George Knight's book, A Search for Identity: The Development of Seventh-day Adventist Beliefs1 is an extremely valuable book for Adventists in general and the Adventist pastor particularly. Perhaps the main reason for such a claim is the fact that Knight's historical work gives us unique insight into who we are as Adventists and a greater awareness of what has gone into making us the people we have become.
One of the most helpful and challenging things about the book is the fact that as Knight sketches the development of the Adventist identity, he exposes, among other things, the reality that Adventists have for much of their history been a people who have seen the basis for their existence from at least two divergent points of view. To overstate it, it is as though there have been two quite antithetical, co-existing Adventisms since relatively early in our history.
This divergence, it seems to me, has virtually always existed among the family of God and has disclosed itself especially during the crisis points of the church's history. The most dramatic of these crises happened during the last week of Jesus' life when the values and outlook of Jesus versus those of the Pharisees (and others) was, by the direction of God, brought into the boldest relief. The significant differences gathering at Golgatha were not merely the Jewish- Roman tension, but the faith of Jesus versus the conservative religion of the Pharisee.
In my mind the particular event in Seventh-day Adventist history that most clearly discloses the same omnipresent and far-reaching difference in essential spiritual orientation is the occasion of what has become known among Adventists as the 1919 Bible Conference. This piece of Adventist history is insightfully evaluated by George Knight in the book mentioned above, and by Paul McGraw in his article, "Without a Living Prophet" published in this issue of Ministry. Stripped to its essentials this council led to the contrasting outlooks we have spoken of, displayed between such key personalities as A.G. Daniells and W. W. Prescott, who were on one side of the issues, while on the other were men such as Claude Holmes and J. S. Washburn.
As it sometimes is these days, the primary presenting issue of the Conference was the nature, use, and authority of the writings of Ellen White. There are distinct characteristics in this theological-ecclesiastical skirmish that are worth contemplating as we seek to identify where we might stand when it comes to the issues and mentalities facing the Seventh-day Adventist Church today.
Although Holmes and Washburn did not think so, Daniells and Prescott held the work of Mrs.

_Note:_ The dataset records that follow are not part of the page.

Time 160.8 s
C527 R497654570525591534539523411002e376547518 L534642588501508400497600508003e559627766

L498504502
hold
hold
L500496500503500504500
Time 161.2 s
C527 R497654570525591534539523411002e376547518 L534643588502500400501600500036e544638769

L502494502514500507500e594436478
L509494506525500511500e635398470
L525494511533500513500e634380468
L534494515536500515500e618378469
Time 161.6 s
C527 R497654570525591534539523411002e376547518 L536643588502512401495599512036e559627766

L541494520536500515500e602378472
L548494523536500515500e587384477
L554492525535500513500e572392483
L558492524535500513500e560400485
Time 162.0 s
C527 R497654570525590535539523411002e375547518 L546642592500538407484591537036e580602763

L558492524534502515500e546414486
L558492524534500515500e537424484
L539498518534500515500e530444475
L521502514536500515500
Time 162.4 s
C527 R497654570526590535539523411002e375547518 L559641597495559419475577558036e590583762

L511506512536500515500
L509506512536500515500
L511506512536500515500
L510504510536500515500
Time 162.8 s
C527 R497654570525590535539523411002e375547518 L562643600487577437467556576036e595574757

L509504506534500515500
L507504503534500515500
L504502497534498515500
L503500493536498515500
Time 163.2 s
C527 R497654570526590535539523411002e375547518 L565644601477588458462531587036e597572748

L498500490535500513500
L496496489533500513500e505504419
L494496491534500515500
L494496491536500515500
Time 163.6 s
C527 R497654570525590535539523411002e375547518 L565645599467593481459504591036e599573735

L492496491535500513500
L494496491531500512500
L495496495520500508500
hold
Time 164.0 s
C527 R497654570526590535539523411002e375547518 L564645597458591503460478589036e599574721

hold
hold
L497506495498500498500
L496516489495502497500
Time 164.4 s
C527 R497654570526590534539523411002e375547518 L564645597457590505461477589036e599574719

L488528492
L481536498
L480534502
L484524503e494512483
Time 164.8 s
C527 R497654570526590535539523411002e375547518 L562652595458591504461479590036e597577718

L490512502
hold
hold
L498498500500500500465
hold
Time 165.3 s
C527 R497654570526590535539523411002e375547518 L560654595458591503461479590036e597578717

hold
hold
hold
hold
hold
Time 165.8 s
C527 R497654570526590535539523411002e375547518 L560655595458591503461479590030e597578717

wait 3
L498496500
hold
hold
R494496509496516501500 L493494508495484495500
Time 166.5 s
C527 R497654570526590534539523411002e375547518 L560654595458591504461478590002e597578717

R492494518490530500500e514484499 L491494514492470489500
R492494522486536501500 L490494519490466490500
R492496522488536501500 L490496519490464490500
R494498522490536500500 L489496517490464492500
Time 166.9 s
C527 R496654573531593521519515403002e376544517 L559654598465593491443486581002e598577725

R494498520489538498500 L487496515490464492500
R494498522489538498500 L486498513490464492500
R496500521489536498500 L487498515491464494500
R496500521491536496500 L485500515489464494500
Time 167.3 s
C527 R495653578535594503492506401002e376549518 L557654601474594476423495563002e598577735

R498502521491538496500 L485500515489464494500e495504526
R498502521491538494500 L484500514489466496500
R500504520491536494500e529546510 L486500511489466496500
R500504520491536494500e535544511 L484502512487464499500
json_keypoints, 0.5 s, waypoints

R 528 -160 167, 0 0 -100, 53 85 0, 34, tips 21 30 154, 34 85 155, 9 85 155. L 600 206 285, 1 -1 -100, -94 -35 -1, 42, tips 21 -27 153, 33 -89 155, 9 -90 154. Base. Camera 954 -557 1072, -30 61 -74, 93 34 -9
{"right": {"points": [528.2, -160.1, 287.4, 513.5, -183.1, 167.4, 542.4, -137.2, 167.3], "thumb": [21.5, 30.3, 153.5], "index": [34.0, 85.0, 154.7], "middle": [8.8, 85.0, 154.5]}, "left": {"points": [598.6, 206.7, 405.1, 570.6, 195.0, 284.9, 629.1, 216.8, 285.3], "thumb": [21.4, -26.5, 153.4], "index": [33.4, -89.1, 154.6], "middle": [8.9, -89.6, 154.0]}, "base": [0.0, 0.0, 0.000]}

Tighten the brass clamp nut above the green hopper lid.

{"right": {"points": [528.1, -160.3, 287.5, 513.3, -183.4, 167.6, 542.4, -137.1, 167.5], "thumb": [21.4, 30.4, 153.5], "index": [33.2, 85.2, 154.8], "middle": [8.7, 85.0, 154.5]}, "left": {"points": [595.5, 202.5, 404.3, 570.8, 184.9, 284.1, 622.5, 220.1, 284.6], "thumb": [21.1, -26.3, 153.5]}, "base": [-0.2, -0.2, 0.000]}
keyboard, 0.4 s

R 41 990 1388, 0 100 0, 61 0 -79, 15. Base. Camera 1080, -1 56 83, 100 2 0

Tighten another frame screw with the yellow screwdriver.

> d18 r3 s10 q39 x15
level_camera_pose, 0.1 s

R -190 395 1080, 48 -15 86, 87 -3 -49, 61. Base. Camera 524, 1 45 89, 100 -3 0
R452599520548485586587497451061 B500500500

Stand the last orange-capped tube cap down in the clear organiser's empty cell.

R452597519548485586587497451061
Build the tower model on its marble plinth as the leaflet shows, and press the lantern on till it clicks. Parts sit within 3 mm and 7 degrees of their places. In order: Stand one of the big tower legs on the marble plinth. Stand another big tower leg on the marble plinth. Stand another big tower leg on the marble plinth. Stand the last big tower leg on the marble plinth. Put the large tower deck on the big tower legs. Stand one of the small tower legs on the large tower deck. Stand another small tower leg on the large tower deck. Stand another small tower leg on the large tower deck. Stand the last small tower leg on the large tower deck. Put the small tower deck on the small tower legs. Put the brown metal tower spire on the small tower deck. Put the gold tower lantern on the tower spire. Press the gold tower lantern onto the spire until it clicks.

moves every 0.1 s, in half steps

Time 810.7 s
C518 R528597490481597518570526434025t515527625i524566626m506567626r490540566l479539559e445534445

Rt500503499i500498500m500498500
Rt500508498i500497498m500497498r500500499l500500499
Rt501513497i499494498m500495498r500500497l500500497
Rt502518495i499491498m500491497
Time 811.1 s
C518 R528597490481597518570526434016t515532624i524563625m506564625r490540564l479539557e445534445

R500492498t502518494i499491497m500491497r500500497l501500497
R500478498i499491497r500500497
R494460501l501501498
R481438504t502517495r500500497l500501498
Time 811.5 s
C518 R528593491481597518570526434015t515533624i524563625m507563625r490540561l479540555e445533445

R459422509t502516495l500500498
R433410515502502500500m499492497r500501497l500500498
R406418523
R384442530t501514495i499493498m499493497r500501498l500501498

White in the highest regard. While attempting to move the Church away from an inerrantist view of Mrs. White's writings and away from placing her published work on a par with the Bible, they sought to retain the deepest respect and authority for the writings in the Church. In seeking this balance, Daniells appeared to Holmes and Washburn to be retreating from what they perceived to be the orthodox position of attributing to Mrs. White's work a kind of verbal perfection and biblical authority in the Church. Holmes represented a view of Mrs. White's writing that had already gained a significant foothold in the Church, and when Daniells said such things as "Sister White never claimed to be... a dogmatic teacher on theology" (see McGraw's article on page 12), Holmes and Washburn saw Daniells to be advocating a course that was dangerous and that would seriously subvert the Church.
All told, Daniells and Prescott represent an outlook that is distinctly biblical in its orientation and clearly reflective of Mrs. White's approach to revealed truth and authority. At its root their approach was centered in the gospel of Christ and in His person and was eager to see the will and work of God go forward strongly. Both in the case of the Christ event itself and in 1919, its over-conservative opponents ever confused and associated it with destructive "liberal" causes and mentalities.
Holmes's and Washburn's orientation was, in contrast to that of Daniells and Prescott, centered more in dogmatic truth and verbal dictum. They seemed to place more emphasis on religion and religious correctness than upon the person and work of Christ and the basic thrust of the biblical message. Their arguments appeared to be centered more upon an all-consuming tradition than upon a living word. The emphasis of their ministry was to identify error almost more than truth and to expose those in the community of faith who were proponents of ideas that were in any way divergent from those they identified as truth.
I personally believe that in 1919 God was attempting to lead the Adventist Church toward openly embracing the Daniells-Prescott orientation. I also believe that our Church would be much more healthy and vibrant today had we followed that leading more fully.
In the light of these things it seems to me that it would be most helpful for us as ministers of the Seventh-day Adventist Church to carefully assess our thinking and the direction of our life and ministry in the light of key identity-forging events such as the 1919 Bible and History Teachers Council.
1 George R. Knight, A Search for Identity. The Development of Seventh-day Adventist Beliefs (Hagerstown, Md.: Review and Herald Pub. Assn., 2000).
2. See Daniell's later work, Christ Our Righteousness.